Transnational field testing could close gaps in crop yield. Severe drought in China has affected harvests.

PHOTO: VCG/CONTRIBUTOR/GETTY IMAGES

In recent decades, the scientific, development, and farm communities have contributed to substantial gains in crop productivity, including in many less developed countries (LDCs) (1), yet current yield trends and agri-food systems are inadequate to match projected demand (2). Addressing transnational crop challenges will require refinement of research infrastructure and better leverage of global expertise and technologies. Drawing on lessons learned from international collaboration in wheat, we outline how such a model could evolve into a Global Crop Improvement Network (GCIN) encompassing most staple food crops, providing access to well-controlled “field laboratories,” while harmonizing research practices and sharing data. Combined with socioeconomic and cropping systems research, a GCIN could revolutionize the ability to understand and model crop responses to environments globally and accelerate adoption of vital technologies.

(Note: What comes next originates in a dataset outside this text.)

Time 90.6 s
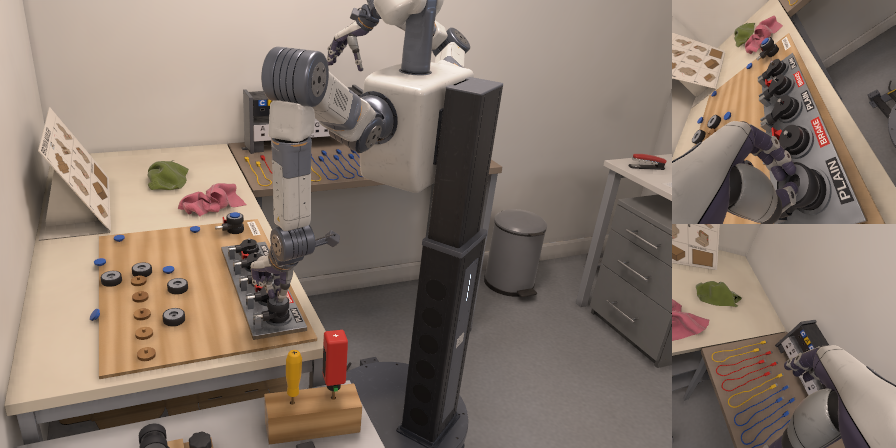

Pioneering approaches for globally coordinated crop research (initially rice, wheat, and open-pollinated maize) emerged during the Green Revolution (3). The International Wheat Improvement Network (IWIN), part of the CGIAR system, tests new wheat genotypes at approximately 700 field sites in over 90 countries. Breeding, directed toward 12 different mega-environments that represent a range of temperature, moisture, and disease profiles, is conducted at strategic research hubs to develop around 1000 high-yielding, disease-resistant lines. These are targeted to major agro-ecologies and are delivered annually as international public goods (IPGs). Data on adaptive responses of new lines is shared within IWIN to refine research and breeding methods (46). IWIN-related varieties cover more than half of the wheat area in LDCs, giving additional value (attributable to IWIN research) of between $2.2 and $3.1 billion per year, spread among resource-poor farmers and consumers (6). The benefit-cost ratio of this investment is over 100:1, without considering the added value of avoiding devastating disease pandemics by breeding for disease resistance (5), or the estimated 20+ million hectares of ecosystems that have been spared cultivation as a result of increased productivity (7). IWIN has amassed a database of over 20 million phenotypic data points that are beginning to be exploited, e.g., in modeling crop responses to climate changes (4).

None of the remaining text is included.